IEP and student-support continuity
CPS has not published a continuity plan showing how IEP services, related services, transportation, pickup routines, and therapy schedules would be protected for affected families.
Careful language on homeschooling and alternatives
We should not claim a percentage of families will homeschool or leave CPS unless we collect that data. The accurate statement is:
“Based on parent testimonials, there is a real risk that some families will pursue homeschooling, private school, moving, or other alternatives rather than accept the reassignment.

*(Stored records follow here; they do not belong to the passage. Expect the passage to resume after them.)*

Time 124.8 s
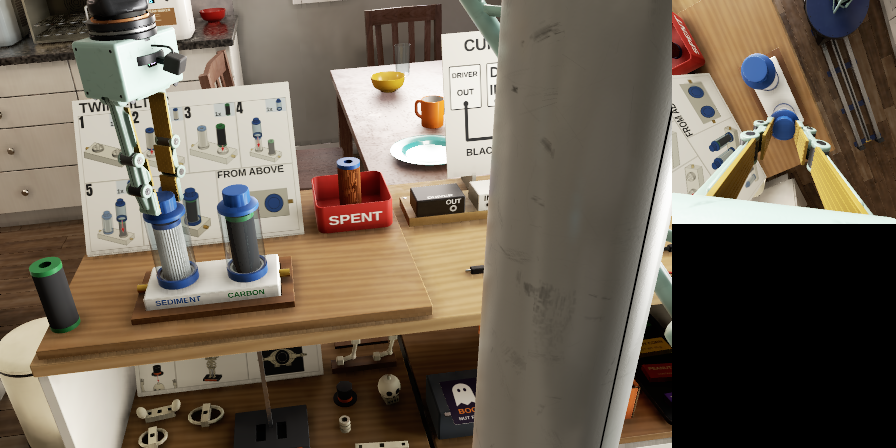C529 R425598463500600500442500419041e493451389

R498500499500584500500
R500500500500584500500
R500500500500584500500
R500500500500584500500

CPS should survey affected families and publish the results before making a final decision.”
Source data tables
English / Reading trend table
| School | 2020-2021 | 2021-2022 | 2022-2023 | 2023-2024 | 2024-2025 | 2020-21 to 2024-25 change | 2024-25 gap vs NHP |
|---|---|---|---|---|---|---|---|
| Norfolk Highlands Primary | 58.0% | 70.0% | 75.9% | 66.2% | 69.2% | 11.2% | 0.0% |
| Georgetown Primary | 66.0% | 54.0% | 63.3% | 55.6% | 58.8% | -7.2% | -10.4% |
| Sparrow Road Intermediate | 53.0% | 66.0% | 65.2% | 66.0% | 64.4% | 11.4% | -4.9% |
| Thurgood Marshall Elementary | 58.0% | 70.0% | 75.1% | 59.3% | 53.2% | -4.8% | -16.1% |
Mathematics trend table
| School | 2020-2021 | 2021-2022 | 2022-2023 | 2023-2024 | 2024-2025 | 2020-21 to 2024-25 change | 2024-25 gap vs NHP |
|---|---|---|---|---|---|---|---|
| Norfolk Highlands Primary | 55.0% | 68.0% | 75.9% | 77.1% | 84.6% | 29.6% | 0.0% |
| Georgetown Primary | 60.0% | 64.0% | 70.5% | 62.5% | 62.3% | 2.3% | -22.3% |
| Sparrow Road Intermediate | 46.0% | 53.0% | 56.8% | 59.2% | 67.8% | 21.8% | -16.8% |
| Thurgood Marshall Elementary | 42.0% | 75.0% | 82.3% | 65.6% | 64.2% | 22.2% | -20.5% |
Download the source files
- Download the VDOE trend comparison workbook
- Download the English / Reading CSV
- Download the Math CSV
Note: These are school-level subject-area results for All Students. The 2020-21 school year should be interpreted carefully because SOL participation was affected by COVID. 2019-20 SOL results are not available because state assessments were cancelled.